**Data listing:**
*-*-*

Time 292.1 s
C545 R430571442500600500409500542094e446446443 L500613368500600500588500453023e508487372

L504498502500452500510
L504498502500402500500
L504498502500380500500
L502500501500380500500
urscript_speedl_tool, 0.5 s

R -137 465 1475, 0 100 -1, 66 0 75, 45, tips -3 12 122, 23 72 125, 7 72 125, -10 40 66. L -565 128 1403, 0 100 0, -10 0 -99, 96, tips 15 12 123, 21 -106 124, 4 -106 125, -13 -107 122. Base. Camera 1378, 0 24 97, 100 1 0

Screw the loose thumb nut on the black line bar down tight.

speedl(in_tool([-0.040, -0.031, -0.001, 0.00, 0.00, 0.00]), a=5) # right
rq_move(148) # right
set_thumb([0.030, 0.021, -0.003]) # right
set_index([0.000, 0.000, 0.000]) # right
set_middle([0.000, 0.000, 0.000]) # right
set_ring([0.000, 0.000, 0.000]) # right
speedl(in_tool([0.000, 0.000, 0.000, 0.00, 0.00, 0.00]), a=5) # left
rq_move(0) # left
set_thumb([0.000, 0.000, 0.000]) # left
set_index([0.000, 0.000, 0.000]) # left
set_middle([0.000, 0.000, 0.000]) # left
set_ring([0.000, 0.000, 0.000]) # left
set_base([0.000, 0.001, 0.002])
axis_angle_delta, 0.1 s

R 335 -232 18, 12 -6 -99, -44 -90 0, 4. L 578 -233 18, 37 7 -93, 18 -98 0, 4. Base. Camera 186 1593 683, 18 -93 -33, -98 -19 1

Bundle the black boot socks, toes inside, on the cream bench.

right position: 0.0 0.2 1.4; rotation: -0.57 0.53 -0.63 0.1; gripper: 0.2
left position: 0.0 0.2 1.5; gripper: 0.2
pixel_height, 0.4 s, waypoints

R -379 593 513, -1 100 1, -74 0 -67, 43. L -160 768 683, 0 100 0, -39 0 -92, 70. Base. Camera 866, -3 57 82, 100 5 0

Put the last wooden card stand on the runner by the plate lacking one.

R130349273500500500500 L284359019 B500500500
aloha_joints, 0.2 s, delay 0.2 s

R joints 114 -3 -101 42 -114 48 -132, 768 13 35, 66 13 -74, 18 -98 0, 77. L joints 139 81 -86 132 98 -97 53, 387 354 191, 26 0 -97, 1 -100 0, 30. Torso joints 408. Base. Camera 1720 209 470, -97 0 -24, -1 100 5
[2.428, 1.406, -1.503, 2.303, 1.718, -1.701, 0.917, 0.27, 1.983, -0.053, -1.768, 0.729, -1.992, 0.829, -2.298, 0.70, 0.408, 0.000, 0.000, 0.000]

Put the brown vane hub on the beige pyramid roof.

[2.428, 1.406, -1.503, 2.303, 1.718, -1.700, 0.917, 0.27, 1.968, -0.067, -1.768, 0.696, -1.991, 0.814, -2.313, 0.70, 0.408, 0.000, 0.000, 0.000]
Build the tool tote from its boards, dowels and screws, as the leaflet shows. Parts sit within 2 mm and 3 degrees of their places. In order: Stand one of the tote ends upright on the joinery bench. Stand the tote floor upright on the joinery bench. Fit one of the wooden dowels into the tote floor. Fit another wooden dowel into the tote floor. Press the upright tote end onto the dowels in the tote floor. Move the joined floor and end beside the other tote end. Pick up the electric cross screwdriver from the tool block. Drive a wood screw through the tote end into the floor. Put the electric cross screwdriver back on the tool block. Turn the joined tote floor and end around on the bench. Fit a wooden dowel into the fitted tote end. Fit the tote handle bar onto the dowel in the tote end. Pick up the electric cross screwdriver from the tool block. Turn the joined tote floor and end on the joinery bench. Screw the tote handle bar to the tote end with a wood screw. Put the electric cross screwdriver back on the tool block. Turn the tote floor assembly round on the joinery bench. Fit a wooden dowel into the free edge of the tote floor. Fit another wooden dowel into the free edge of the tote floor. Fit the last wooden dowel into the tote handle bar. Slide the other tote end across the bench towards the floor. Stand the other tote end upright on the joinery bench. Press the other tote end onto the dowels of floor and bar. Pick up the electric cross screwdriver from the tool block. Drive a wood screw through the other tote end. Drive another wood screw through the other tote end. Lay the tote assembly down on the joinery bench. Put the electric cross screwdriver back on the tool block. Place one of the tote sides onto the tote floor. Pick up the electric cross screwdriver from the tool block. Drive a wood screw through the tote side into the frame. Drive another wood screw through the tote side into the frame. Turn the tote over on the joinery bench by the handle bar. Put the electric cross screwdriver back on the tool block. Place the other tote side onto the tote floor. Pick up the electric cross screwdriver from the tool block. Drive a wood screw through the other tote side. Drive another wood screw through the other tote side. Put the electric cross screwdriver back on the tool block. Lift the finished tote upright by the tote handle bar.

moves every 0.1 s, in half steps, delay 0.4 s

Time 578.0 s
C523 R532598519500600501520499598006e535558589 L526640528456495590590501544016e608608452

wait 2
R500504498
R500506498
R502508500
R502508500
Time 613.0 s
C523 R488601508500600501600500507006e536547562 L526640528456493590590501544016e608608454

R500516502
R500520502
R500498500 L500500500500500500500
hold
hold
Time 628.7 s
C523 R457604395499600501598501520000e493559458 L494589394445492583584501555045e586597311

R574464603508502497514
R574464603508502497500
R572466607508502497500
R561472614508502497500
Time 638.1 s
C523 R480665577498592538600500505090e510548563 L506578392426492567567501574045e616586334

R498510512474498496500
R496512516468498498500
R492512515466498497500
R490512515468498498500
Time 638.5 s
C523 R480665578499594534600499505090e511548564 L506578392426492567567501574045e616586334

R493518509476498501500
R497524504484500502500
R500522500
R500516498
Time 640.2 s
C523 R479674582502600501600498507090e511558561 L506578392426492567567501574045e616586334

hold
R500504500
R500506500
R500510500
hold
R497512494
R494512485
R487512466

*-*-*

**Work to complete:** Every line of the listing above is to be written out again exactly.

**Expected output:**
Time 292.1 s
C545 R430571442500600500409500542094e446446443 L500613368500600500588500453023e508487372

L504498502500452500510
L504498502500402500500
L504498502500380500500
L502500501500380500500
urscript_speedl_tool, 0.5 s

R -137 465 1475, 0 100 -1, 66 0 75, 45, tips -3 12 122, 23 72 125, 7 72 125, -10 40 66. L -565 128 1403, 0 100 0, -10 0 -99, 96, tips 15 12 123, 21 -106 124, 4 -106 125, -13 -107 122. Base. Camera 1378, 0 24 97, 100 1 0

Screw the loose thumb nut on the black line bar down tight.

speedl(in_tool([-0.040, -0.031, -0.001, 0.00, 0.00, 0.00]), a=5) # right
rq_move(148) # right
set_thumb([0.030, 0.021, -0.003]) # right
set_index([0.000, 0.000, 0.000]) # right
set_middle([0.000, 0.000, 0.000]) # right
set_ring([0.000, 0.000, 0.000]) # right
speedl(in_tool([0.000, 0.000, 0.000, 0.00, 0.00, 0.00]), a=5) # left
rq_move(0) # left
set_thumb([0.000, 0.000, 0.000]) # left
set_index([0.000, 0.000, 0.000]) # left
set_middle([0.000, 0.000, 0.000]) # left
set_ring([0.000, 0.000, 0.000]) # left
set_base([0.000, 0.001, 0.002])
axis_angle_delta, 0.1 s

R 335 -232 18, 12 -6 -99, -44 -90 0, 4. L 578 -233 18, 37 7 -93, 18 -98 0, 4. Base. Camera 186 1593 683, 18 -93 -33, -98 -19 1

Bundle the black boot socks, toes inside, on the cream bench.

right position: 0.0 0.2 1.4; rotation: -0.57 0.53 -0.63 0.1; gripper: 0.2
left position: 0.0 0.2 1.5; gripper: 0.2
pixel_height, 0.4 s, waypoints

R -379 593 513, -1 100 1, -74 0 -67, 43. L -160 768 683, 0 100 0, -39 0 -92, 70. Base. Camera 866, -3 57 82, 100 5 0

Put the last wooden card stand on the runner by the plate lacking one.

R130349273500500500500 L284359019 B500500500
aloha_joints, 0.2 s, delay 0.2 s

R joints 114 -3 -101 42 -114 48 -132, 768 13 35, 66 13 -74, 18 -98 0, 77. L joints 139 81 -86 132 98 -97 53, 387 354 191, 26 0 -97, 1 -100 0, 30. Torso joints 408. Base. Camera 1720 209 470, -97 0 -24, -1 100 5
[2.428, 1.406, -1.503, 2.303, 1.718, -1.701, 0.917, 0.27, 1.983, -0.053, -1.768, 0.729, -1.992, 0.829, -2.298, 0.70, 0.408, 0.000, 0.000, 0.000]

Put the brown vane hub on the beige pyramid roof.

[2.428, 1.406, -1.503, 2.303, 1.718, -1.700, 0.917, 0.27, 1.968, -0.067, -1.768, 0.696, -1.991, 0.814, -2.313, 0.70, 0.408, 0.000, 0.000, 0.000]
Build the tool tote from its boards, dowels and screws, as the leaflet shows. Parts sit within 2 mm and 3 degrees of their places. In order: Stand one of the tote ends upright on the joinery bench. Stand the tote floor upright on the joinery bench. Fit one of the wooden dowels into the tote floor. Fit another wooden dowel into the tote floor. Press the upright tote end onto the dowels in the tote floor. Move the joined floor and end beside the other tote end. Pick up the electric cross screwdriver from the tool block. Drive a wood screw through the tote end into the floor. Put the electric cross screwdriver back on the tool block. Turn the joined tote floor and end around on the bench. Fit a wooden dowel into the fitted tote end. Fit the tote handle bar onto the dowel in the tote end. Pick up the electric cross screwdriver from the tool block. Turn the joined tote floor and end on the joinery bench. Screw the tote handle bar to the tote end with a wood screw. Put the electric cross screwdriver back on the tool block. Turn the tote floor assembly round on the joinery bench. Fit a wooden dowel into the free edge of the tote floor. Fit another wooden dowel into the free edge of the tote floor. Fit the last wooden dowel into the tote handle bar. Slide the other tote end across the bench towards the floor. Stand the other tote end upright on the joinery bench. Press the other tote end onto the dowels of floor and bar. Pick up the electric cross screwdriver from the tool block. Drive a wood screw through the other tote end. Drive another wood screw through the other tote end. Lay the tote assembly down on the joinery bench. Put the electric cross screwdriver back on the tool block. Place one of the tote sides onto the tote floor. Pick up the electric cross screwdriver from the tool block. Drive a wood screw through the tote side into the frame. Drive another wood screw through the tote side into the frame. Turn the tote over on the joinery bench by the handle bar. Put the electric cross screwdriver back on the tool block. Place the other tote side onto the tote floor. Pick up the electric cross screwdriver from the tool block. Drive a wood screw through the other tote side. Drive another wood screw through the other tote side. Put the electric cross screwdriver back on the tool block. Lift the finished tote upright by the tote handle bar.

moves every 0.1 s, in half steps, delay 0.4 s

Time 578.0 s
C523 R532598519500600501520499598006e535558589 L526640528456495590590501544016e608608452

wait 2
R500504498
R500506498
R502508500
R502508500
Time 613.0 s
C523 R488601508500600501600500507006e536547562 L526640528456493590590501544016e608608454

R500516502
R500520502
R500498500 L500500500500500500500
hold
hold
Time 628.7 s
C523 R457604395499600501598501520000e493559458 L494589394445492583584501555045e586597311

R574464603508502497514
R574464603508502497500
R572466607508502497500
R561472614508502497500
Time 638.1 s
C523 R480665577498592538600500505090e510548563 L506578392426492567567501574045e616586334

R498510512474498496500
R496512516468498498500
R492512515466498497500
R490512515468498498500
Time 638.5 s
C523 R480665578499594534600499505090e511548564 L506578392426492567567501574045e616586334

R493518509476498501500
R497524504484500502500
R500522500
R500516498
Time 640.2 s
C523 R479674582502600501600498507090e511558561 L506578392426492567567501574045e616586334

hold
R500504500
R500506500
R500510500
hold
R497512494
R494512485
R487512466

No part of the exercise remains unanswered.